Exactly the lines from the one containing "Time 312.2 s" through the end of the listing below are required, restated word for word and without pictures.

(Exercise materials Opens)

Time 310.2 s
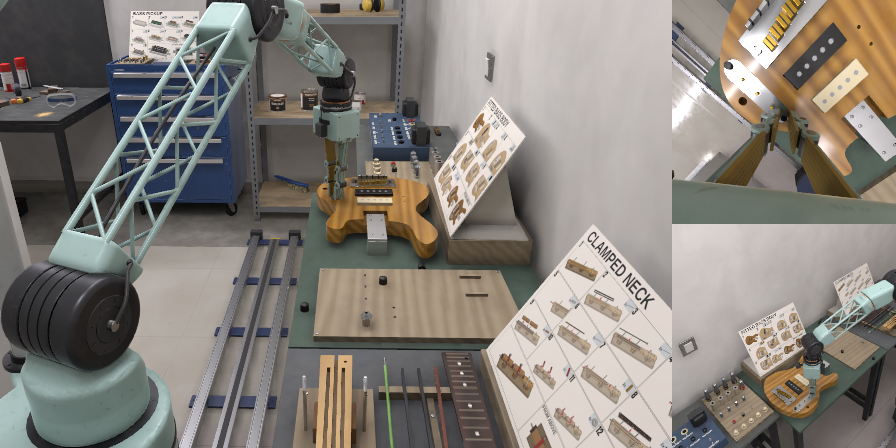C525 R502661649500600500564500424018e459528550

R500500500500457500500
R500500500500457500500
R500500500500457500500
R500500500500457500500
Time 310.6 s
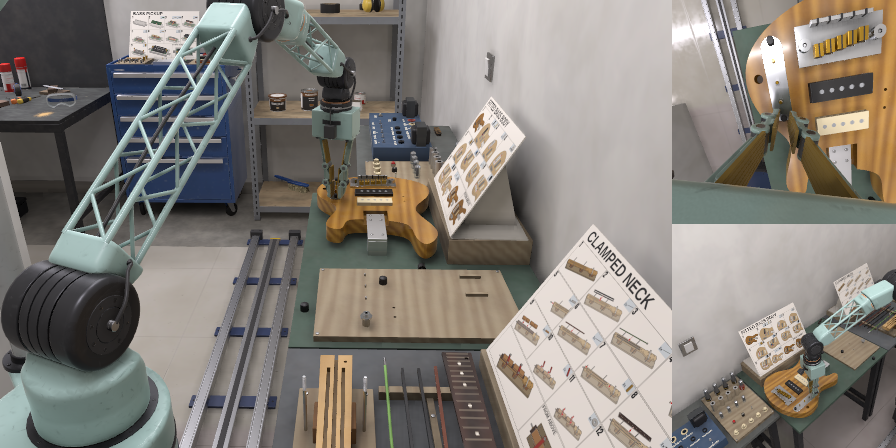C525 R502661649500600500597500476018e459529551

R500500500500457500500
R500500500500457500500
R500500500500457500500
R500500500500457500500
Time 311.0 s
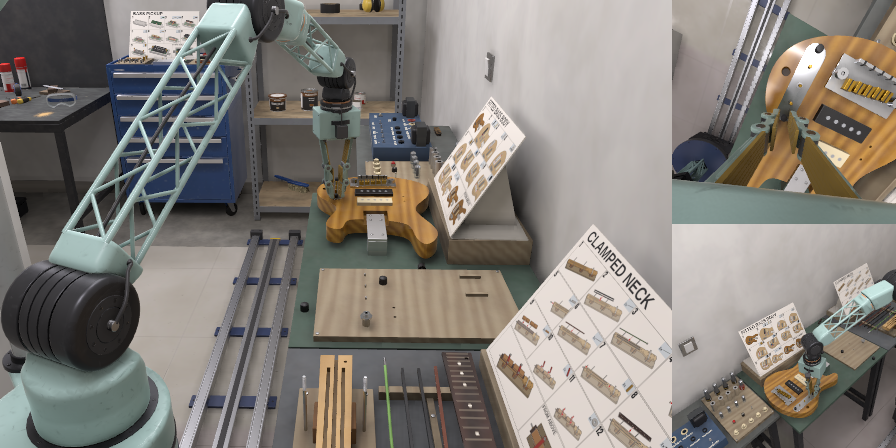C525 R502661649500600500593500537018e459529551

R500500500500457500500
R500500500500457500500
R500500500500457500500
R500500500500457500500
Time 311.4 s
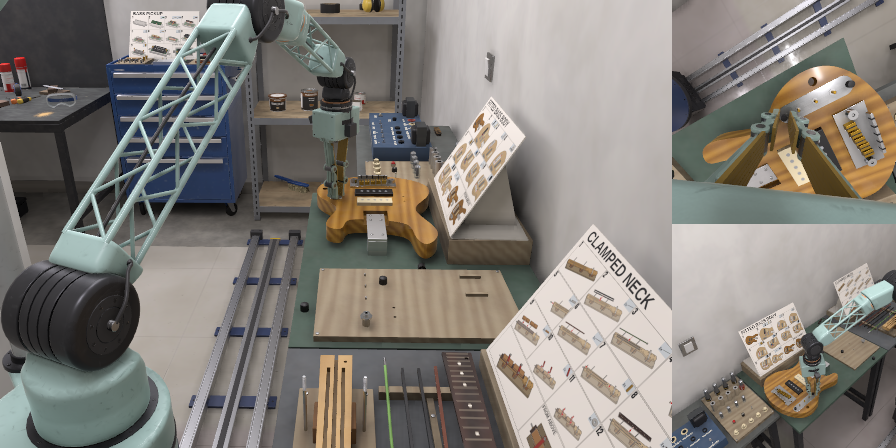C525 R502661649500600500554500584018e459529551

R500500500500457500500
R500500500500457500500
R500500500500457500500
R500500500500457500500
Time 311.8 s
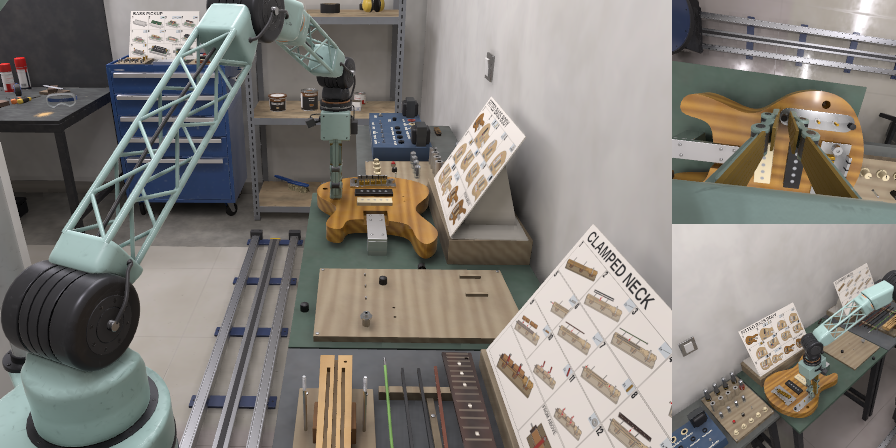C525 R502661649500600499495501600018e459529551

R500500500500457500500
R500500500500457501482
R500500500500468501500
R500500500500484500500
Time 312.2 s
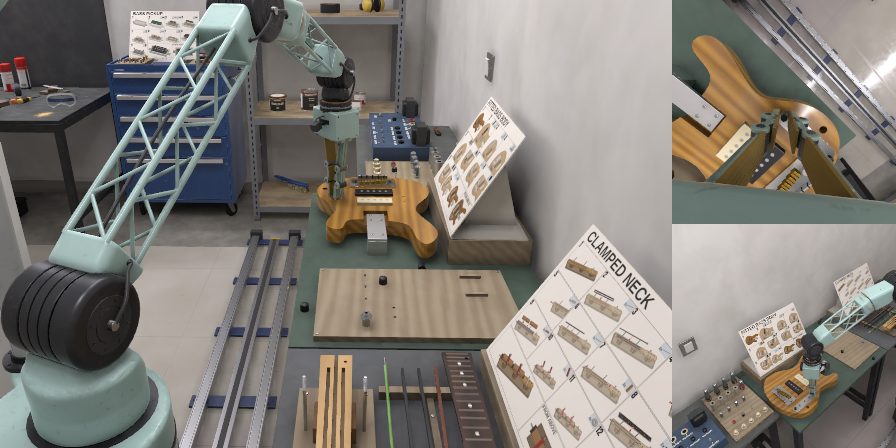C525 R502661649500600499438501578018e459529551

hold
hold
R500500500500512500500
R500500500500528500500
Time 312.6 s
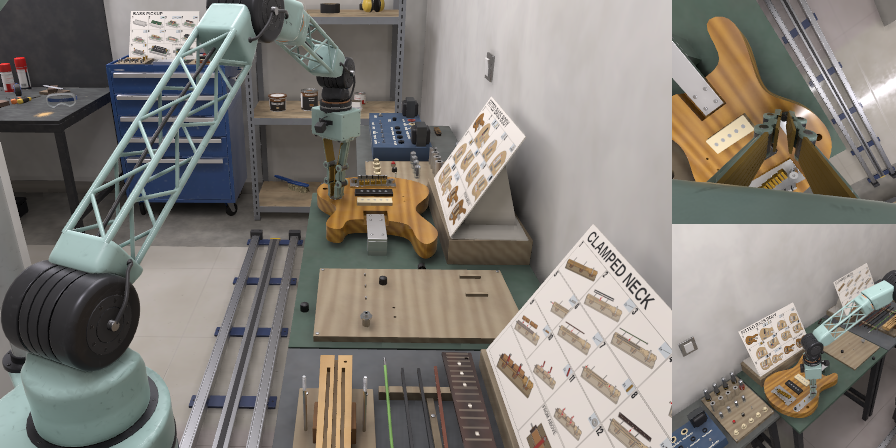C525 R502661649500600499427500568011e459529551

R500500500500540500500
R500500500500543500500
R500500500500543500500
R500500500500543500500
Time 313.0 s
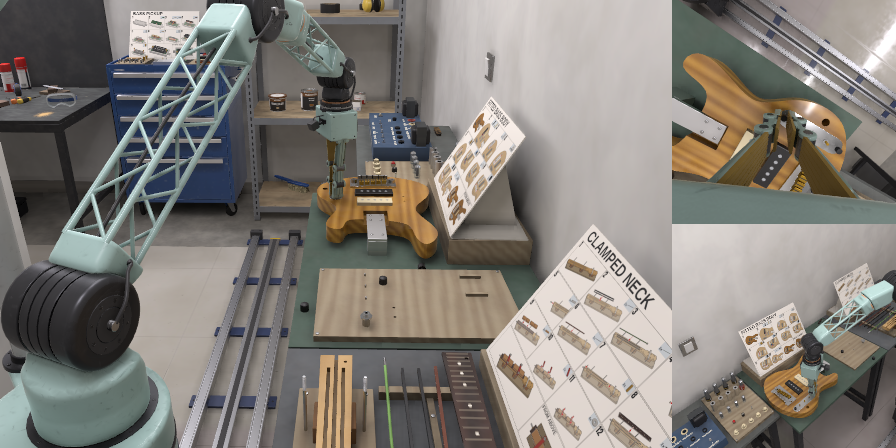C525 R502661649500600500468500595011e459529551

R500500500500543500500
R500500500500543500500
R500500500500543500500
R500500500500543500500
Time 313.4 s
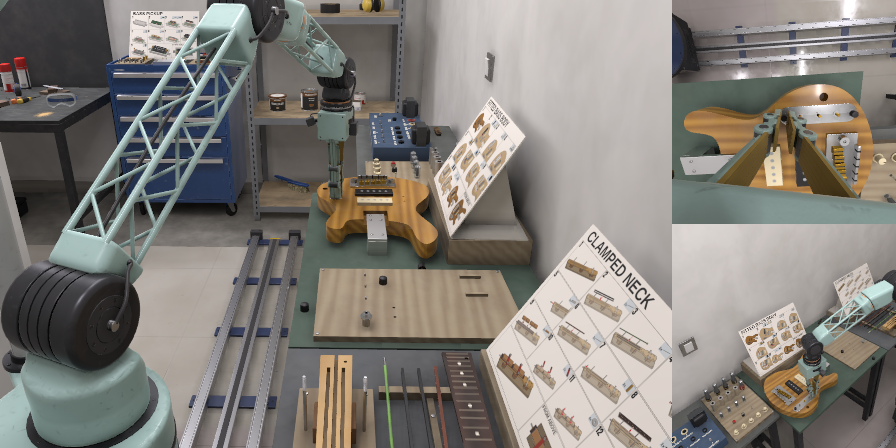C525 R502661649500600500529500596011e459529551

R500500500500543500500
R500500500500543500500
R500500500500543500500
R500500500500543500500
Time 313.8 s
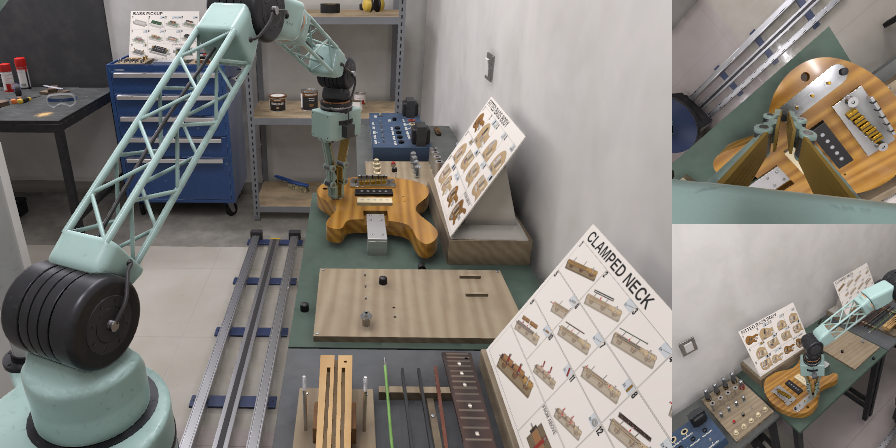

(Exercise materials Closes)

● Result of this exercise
Time 312.2 s
C525 R502661649500600499438501578018e459529551

hold
hold
R500500500500512500500
R500500500500528500500
Time 312.6 s
C525 R502661649500600499427500568011e459529551

R500500500500540500500
R500500500500543500500
R500500500500543500500
R500500500500543500500
Time 313.0 s
C525 R502661649500600500468500595011e459529551

R500500500500543500500
R500500500500543500500
R500500500500543500500
R500500500500543500500
Time 313.4 s
C525 R502661649500600500529500596011e459529551

R500500500500543500500
R500500500500543500500
R500500500500543500500
R500500500500543500500
Time 313.8 s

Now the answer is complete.